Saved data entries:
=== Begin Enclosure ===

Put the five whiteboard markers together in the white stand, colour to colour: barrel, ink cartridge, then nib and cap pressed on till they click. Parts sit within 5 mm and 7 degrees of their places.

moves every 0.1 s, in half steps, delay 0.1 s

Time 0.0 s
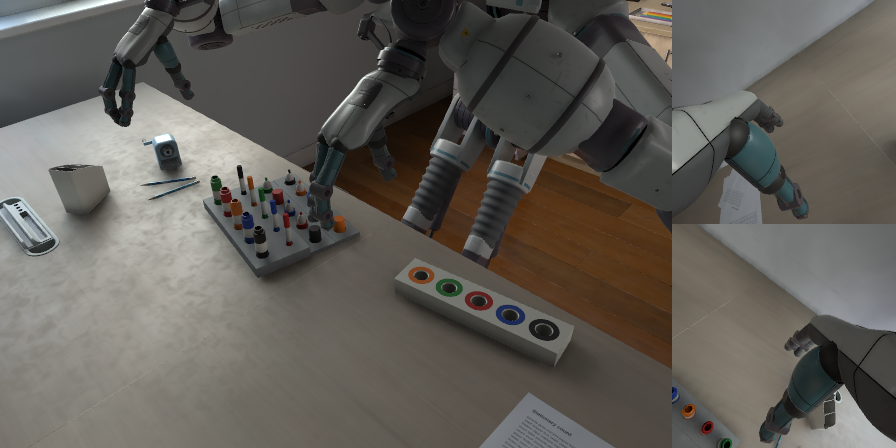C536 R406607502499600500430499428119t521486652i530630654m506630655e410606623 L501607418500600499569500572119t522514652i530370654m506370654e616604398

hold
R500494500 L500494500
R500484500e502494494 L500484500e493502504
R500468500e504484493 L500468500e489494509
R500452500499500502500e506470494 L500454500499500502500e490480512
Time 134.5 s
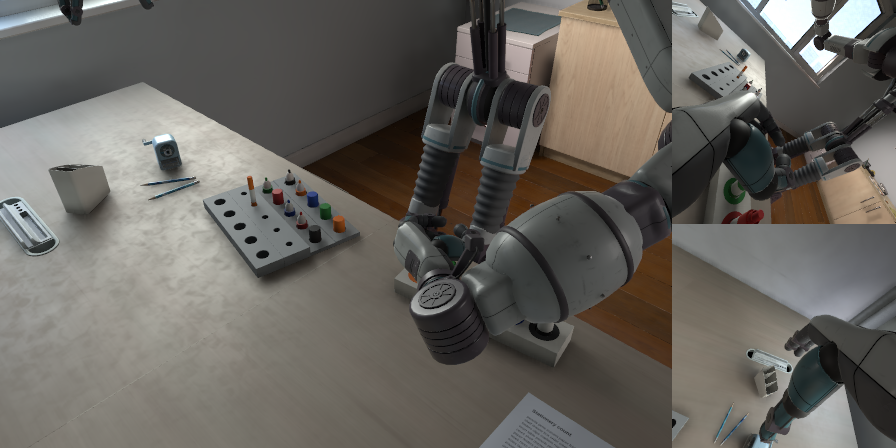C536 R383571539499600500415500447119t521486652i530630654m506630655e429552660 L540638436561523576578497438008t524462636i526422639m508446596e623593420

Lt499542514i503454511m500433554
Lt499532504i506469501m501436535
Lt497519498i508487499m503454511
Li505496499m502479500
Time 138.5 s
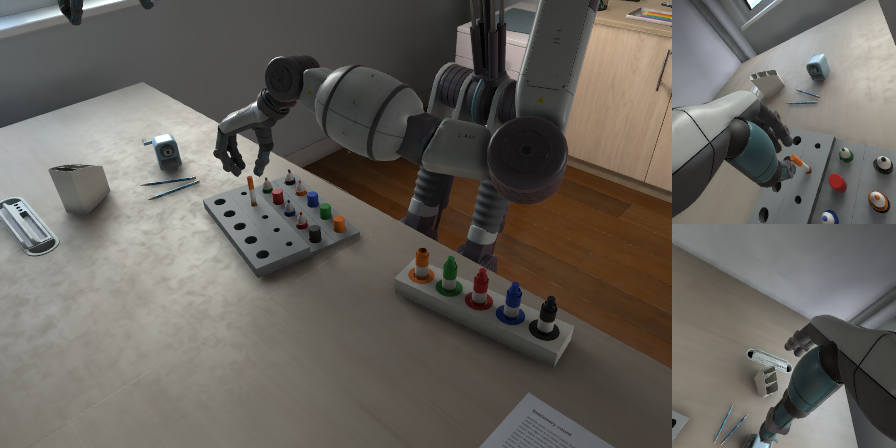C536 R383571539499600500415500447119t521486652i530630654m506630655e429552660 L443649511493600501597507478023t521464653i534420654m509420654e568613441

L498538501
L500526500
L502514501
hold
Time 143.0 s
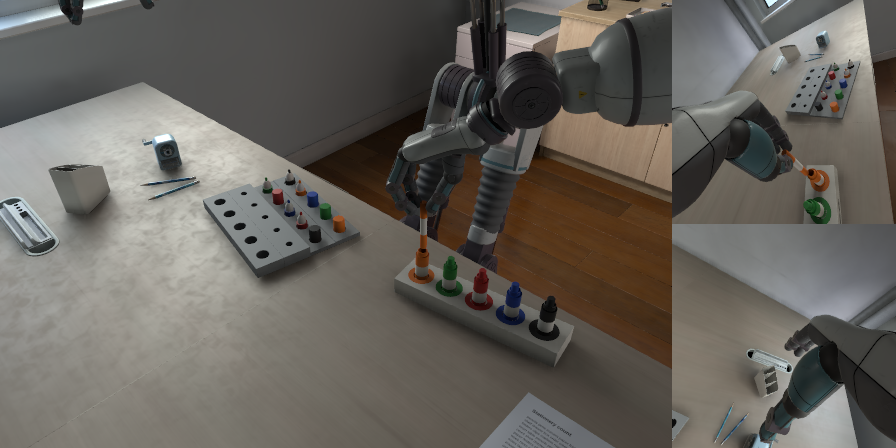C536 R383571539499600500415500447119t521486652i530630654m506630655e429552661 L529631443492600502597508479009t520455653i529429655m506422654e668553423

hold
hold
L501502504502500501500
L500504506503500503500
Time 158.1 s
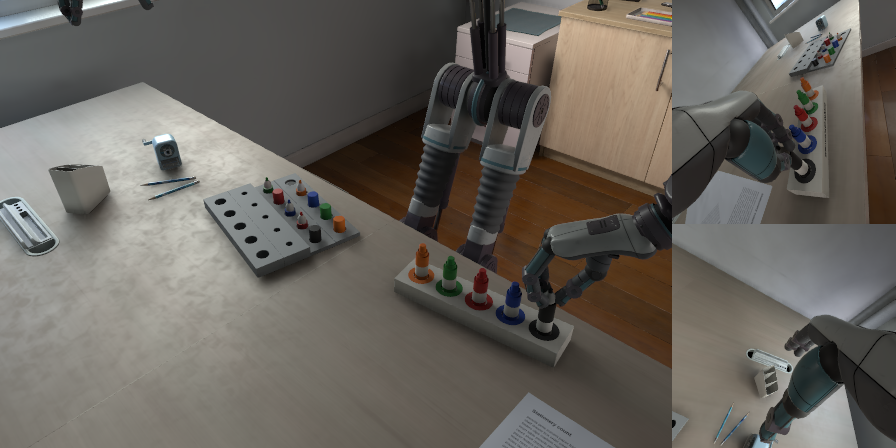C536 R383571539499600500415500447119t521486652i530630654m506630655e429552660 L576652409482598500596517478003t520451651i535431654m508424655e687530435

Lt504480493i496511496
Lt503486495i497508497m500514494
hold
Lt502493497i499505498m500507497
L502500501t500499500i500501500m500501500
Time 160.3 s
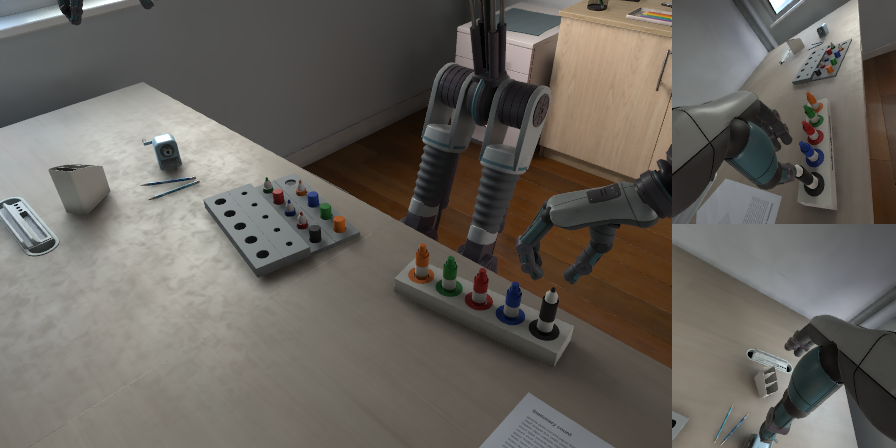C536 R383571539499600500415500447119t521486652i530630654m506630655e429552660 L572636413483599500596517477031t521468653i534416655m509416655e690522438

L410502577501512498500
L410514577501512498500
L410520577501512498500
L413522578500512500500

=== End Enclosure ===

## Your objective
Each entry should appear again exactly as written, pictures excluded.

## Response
Put the five whiteboard markers together in the white stand, colour to colour: barrel, ink cartridge, then nib and cap pressed on till they click. Parts sit within 5 mm and 7 degrees of their places.

moves every 0.1 s, in half steps, delay 0.1 s

Time 0.0 s
C536 R406607502499600500430499428119t521486652i530630654m506630655e410606623 L501607418500600499569500572119t522514652i530370654m506370654e616604398

hold
R500494500 L500494500
R500484500e502494494 L500484500e493502504
R500468500e504484493 L500468500e489494509
R500452500499500502500e506470494 L500454500499500502500e490480512
Time 134.5 s
C536 R383571539499600500415500447119t521486652i530630654m506630655e429552660 L540638436561523576578497438008t524462636i526422639m508446596e623593420

Lt499542514i503454511m500433554
Lt499532504i506469501m501436535
Lt497519498i508487499m503454511
Li505496499m502479500
Time 138.5 s
C536 R383571539499600500415500447119t521486652i530630654m506630655e429552660 L443649511493600501597507478023t521464653i534420654m509420654e568613441

L498538501
L500526500
L502514501
hold
Time 143.0 s
C536 R383571539499600500415500447119t521486652i530630654m506630655e429552661 L529631443492600502597508479009t520455653i529429655m506422654e668553423

hold
hold
L501502504502500501500
L500504506503500503500
Time 158.1 s
C536 R383571539499600500415500447119t521486652i530630654m506630655e429552660 L576652409482598500596517478003t520451651i535431654m508424655e687530435

Lt504480493i496511496
Lt503486495i497508497m500514494
hold
Lt502493497i499505498m500507497
L502500501t500499500i500501500m500501500
Time 160.3 s
C536 R383571539499600500415500447119t521486652i530630654m506630655e429552660 L572636413483599500596517477031t521468653i534416655m509416655e690522438

L410502577501512498500
L410514577501512498500
L410520577501512498500
L413522578500512500500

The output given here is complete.